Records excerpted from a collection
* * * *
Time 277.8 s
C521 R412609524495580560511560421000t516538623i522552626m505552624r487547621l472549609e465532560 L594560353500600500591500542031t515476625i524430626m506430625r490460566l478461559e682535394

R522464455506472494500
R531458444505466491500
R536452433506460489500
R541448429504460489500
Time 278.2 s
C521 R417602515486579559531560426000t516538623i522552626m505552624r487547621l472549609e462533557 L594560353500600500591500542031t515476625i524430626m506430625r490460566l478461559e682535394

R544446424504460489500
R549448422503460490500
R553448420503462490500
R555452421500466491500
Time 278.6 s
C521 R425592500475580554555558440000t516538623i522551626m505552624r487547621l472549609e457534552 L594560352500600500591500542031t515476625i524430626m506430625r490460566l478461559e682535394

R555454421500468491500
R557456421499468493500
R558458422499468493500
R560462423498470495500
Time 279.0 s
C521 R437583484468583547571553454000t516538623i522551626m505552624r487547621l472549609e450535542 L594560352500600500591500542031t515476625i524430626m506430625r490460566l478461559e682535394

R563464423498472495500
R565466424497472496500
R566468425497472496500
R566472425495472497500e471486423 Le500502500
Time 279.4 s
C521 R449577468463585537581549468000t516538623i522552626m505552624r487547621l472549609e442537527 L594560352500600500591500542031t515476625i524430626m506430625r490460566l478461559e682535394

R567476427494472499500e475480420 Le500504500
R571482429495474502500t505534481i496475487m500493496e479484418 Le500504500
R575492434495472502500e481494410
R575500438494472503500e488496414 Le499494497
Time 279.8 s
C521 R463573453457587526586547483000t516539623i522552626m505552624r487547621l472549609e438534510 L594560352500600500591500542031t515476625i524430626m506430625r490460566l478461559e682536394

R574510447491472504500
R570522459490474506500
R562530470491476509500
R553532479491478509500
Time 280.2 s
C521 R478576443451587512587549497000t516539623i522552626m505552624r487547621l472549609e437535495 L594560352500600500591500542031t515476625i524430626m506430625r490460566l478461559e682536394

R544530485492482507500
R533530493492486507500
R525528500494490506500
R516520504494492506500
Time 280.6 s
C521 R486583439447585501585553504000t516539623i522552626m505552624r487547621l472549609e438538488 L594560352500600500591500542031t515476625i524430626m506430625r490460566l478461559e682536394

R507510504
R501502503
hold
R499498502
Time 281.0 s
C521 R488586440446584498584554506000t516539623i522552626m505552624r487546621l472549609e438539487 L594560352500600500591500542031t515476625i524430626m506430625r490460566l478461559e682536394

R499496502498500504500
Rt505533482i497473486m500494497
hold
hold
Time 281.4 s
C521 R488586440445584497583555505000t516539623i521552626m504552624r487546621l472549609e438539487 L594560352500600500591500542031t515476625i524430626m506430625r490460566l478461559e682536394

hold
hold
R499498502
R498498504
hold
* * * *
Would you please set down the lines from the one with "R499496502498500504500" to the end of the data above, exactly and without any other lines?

R499496502498500504500
Rt505533482i497473486m500494497
hold
hold
Time 281.4 s
C521 R488586440445584497583555505000t516539623i521552626m504552624r487546621l472549609e438539487 L594560352500600500591500542031t515476625i524430626m506430625r490460566l478461559e682536394

hold
hold
R499498502
R498498504
hold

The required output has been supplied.